I am starting a brand new tank...a 54 gallon corner bow front tank. I have a well established tiny 15 gallon tank that has been problem free for 5 years. In that little tank, I have 2 clowns, an aptaisia file fish, a dottyback, an anemone, live rock and some snails, mushrooms and beginner corals.

Eventually, I want to move all of these things to my big tank and disband the little tank.

I have called 4 different LFS and have gotten 4 different answers as to how to get my bigger tank up and running well. Two of the stores are pushing a bacteria in a bottle (like Turbo Starter), one is telling me to add some chromis to the tank. One is telling me to simply add live sand, saltwater and next week to begin adding some live rock.

I have begun the tank by doing the last suggestion of adding the live sand and saltwater. Iconnected a large cannister filter and thermometer, and have two powerheads nicely moving the water (gently), by using a Hydor wavemaker timer. So...salt is at 1.023, temp is now set at 76 degrees.

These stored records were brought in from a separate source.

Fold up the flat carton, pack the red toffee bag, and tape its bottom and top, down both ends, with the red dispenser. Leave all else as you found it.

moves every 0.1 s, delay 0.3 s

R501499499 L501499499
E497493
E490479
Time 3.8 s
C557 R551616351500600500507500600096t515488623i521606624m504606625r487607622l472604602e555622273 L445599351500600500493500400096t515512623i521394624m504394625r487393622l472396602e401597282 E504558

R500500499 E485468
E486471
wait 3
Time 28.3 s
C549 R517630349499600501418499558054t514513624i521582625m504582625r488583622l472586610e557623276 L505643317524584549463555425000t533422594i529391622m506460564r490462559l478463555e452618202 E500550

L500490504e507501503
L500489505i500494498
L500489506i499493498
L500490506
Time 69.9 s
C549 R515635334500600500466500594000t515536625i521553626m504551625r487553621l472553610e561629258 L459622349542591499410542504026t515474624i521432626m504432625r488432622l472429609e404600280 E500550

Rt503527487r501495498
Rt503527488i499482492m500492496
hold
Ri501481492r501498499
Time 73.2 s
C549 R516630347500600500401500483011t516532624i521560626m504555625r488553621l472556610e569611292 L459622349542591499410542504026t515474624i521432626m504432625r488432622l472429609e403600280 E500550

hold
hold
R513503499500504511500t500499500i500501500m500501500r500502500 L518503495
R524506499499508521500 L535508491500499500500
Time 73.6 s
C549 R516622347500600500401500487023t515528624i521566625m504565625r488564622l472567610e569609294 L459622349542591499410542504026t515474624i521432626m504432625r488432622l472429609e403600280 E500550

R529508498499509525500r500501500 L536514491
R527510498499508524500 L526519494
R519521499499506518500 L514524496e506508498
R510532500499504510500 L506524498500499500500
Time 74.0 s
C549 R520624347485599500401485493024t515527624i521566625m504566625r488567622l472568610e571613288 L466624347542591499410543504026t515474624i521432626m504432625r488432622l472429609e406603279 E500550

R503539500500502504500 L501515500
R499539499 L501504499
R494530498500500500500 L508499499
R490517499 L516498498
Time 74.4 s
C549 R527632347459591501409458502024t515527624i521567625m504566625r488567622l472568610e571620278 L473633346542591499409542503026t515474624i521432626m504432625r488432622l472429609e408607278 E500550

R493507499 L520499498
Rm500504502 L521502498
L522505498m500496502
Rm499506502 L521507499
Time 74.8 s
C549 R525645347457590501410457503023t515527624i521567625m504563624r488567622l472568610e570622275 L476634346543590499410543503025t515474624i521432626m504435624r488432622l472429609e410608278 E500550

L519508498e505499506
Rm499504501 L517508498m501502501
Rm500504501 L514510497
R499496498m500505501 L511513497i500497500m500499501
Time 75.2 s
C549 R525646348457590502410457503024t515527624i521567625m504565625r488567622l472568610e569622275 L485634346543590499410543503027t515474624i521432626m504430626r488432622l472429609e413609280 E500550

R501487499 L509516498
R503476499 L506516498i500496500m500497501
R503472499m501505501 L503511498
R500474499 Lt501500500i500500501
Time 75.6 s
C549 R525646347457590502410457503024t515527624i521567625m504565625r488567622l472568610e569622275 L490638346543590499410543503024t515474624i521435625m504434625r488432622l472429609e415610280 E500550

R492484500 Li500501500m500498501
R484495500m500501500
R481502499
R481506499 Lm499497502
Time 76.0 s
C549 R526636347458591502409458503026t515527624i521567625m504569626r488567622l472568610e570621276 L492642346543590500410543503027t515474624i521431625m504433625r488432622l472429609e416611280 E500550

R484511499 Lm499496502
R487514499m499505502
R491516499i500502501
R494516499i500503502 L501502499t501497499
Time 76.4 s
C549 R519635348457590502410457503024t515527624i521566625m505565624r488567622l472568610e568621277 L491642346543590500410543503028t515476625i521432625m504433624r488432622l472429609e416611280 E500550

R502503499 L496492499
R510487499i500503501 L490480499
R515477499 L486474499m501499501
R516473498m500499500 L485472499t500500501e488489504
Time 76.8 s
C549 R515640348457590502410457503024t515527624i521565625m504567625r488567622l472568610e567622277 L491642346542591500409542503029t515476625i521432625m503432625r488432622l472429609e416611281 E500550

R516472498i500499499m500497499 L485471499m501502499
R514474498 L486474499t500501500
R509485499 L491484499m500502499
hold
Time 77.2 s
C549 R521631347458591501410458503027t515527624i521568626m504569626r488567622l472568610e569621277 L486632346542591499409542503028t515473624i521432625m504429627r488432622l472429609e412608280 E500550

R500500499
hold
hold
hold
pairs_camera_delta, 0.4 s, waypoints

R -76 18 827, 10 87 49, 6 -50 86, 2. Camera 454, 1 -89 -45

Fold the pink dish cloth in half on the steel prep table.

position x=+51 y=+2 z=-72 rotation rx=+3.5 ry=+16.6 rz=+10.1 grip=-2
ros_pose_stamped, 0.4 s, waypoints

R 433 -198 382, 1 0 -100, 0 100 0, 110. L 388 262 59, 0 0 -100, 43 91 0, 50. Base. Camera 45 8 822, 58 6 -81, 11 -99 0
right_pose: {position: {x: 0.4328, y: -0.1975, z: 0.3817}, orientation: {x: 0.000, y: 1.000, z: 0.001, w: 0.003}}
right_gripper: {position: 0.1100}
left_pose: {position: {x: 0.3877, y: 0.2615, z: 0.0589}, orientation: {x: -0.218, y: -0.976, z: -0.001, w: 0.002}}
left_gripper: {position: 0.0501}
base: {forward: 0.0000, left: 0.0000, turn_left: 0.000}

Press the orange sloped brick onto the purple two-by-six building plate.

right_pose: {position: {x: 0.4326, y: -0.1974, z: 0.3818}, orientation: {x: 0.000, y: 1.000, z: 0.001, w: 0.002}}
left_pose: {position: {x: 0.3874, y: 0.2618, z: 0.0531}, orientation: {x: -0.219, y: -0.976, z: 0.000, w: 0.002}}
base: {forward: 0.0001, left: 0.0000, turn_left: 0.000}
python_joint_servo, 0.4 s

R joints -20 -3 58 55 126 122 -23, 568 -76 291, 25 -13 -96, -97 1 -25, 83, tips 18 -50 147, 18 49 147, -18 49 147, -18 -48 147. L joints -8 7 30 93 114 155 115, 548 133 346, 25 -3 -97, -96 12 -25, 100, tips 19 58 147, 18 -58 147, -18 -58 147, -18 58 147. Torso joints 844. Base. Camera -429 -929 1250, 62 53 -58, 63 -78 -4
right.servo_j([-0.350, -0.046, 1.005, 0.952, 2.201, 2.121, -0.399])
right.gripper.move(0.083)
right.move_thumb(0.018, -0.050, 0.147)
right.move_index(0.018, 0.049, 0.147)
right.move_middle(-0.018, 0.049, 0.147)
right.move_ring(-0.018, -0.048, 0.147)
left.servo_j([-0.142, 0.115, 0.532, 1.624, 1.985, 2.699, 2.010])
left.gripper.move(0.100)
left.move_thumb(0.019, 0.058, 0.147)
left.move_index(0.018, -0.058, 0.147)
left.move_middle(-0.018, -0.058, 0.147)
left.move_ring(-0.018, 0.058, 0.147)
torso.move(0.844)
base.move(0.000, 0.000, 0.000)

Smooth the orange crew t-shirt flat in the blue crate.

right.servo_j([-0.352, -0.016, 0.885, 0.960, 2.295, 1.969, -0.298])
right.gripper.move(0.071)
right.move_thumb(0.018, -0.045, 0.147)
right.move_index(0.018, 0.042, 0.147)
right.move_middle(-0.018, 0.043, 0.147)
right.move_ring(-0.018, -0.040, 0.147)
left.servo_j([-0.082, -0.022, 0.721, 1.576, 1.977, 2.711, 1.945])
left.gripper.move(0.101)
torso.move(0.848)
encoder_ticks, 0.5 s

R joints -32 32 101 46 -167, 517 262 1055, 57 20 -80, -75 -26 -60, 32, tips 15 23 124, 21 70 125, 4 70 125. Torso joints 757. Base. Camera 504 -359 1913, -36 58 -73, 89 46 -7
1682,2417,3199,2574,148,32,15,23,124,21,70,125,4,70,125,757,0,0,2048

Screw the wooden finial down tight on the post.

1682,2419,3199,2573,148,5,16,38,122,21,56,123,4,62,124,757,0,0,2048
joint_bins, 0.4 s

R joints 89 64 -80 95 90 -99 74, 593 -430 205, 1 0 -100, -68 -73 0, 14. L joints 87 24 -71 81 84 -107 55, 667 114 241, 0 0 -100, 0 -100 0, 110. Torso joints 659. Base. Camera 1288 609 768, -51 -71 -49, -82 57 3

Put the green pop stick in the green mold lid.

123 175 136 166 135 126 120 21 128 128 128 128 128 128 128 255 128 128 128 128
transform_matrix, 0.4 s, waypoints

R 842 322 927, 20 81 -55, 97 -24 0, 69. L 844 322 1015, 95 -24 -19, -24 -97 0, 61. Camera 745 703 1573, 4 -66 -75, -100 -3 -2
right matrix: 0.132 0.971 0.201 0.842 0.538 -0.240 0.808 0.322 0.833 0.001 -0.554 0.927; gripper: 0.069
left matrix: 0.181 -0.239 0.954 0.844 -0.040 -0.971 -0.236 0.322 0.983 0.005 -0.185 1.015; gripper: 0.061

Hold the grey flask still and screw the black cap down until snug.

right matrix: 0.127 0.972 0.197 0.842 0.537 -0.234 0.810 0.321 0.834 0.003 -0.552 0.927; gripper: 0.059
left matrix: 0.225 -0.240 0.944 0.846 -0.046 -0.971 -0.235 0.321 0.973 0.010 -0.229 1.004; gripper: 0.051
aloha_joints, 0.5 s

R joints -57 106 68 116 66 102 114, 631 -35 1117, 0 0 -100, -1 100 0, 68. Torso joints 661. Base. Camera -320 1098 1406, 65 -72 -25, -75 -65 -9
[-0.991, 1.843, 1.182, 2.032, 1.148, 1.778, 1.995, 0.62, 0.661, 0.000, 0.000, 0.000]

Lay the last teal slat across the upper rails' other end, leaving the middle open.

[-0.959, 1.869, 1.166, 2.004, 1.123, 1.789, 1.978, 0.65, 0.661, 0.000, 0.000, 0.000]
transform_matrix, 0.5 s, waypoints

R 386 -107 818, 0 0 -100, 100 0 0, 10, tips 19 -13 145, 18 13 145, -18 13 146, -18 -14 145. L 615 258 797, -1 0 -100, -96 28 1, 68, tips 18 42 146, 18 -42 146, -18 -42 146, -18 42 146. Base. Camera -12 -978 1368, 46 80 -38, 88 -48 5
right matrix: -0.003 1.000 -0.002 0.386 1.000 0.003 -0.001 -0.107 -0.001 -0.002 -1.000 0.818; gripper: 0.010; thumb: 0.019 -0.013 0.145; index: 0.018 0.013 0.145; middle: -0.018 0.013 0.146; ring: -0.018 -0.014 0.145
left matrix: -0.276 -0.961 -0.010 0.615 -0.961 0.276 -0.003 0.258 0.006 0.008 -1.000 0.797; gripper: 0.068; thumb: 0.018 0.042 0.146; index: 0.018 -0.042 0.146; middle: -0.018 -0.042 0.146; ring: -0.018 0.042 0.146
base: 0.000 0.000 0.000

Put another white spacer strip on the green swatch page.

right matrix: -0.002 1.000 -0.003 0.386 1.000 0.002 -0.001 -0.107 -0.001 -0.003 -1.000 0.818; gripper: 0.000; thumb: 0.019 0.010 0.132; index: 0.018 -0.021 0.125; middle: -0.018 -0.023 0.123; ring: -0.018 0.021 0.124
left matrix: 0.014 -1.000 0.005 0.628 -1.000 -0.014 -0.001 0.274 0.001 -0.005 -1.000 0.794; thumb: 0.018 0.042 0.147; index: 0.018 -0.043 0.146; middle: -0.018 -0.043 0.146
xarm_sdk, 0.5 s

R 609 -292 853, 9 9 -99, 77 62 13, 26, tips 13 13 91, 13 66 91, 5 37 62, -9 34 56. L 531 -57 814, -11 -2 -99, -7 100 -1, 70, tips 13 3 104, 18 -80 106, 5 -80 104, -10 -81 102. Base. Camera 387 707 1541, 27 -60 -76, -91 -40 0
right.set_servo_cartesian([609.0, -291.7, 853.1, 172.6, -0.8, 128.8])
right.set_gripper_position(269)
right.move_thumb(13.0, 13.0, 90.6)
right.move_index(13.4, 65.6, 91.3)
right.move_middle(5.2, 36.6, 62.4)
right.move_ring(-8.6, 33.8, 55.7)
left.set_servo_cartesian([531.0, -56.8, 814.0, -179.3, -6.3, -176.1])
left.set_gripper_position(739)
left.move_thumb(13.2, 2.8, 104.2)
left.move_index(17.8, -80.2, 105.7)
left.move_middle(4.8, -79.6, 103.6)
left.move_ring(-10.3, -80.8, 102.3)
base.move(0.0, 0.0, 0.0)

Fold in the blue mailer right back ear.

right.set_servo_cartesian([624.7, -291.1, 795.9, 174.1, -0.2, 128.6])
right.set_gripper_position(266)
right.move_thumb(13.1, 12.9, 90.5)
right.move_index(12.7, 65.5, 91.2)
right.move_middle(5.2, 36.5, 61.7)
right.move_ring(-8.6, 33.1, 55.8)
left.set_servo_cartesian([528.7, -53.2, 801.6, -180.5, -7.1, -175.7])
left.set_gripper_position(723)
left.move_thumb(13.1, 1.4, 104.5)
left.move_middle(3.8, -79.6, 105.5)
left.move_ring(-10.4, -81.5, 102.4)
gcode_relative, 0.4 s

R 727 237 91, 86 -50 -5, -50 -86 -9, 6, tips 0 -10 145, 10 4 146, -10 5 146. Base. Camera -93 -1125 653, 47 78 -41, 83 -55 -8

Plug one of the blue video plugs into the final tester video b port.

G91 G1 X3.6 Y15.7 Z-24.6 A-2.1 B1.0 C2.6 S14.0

I have a friend who had been helping me and was strongly suggesting yet another option (he actually got angry when he found out I had filled the tank completely). His suggestion was that I fill the tank with 25 gallons of new salt water and live sand, then do water changes on my old tank and transfer the old water into the new tank. While I understand his logic, I did not follow his suggestion. I figured it would take me just as long to get the new tank cycled, by only being able to add 3 gallons of my "used" tank water at a time. There is only so much I can pull per water change.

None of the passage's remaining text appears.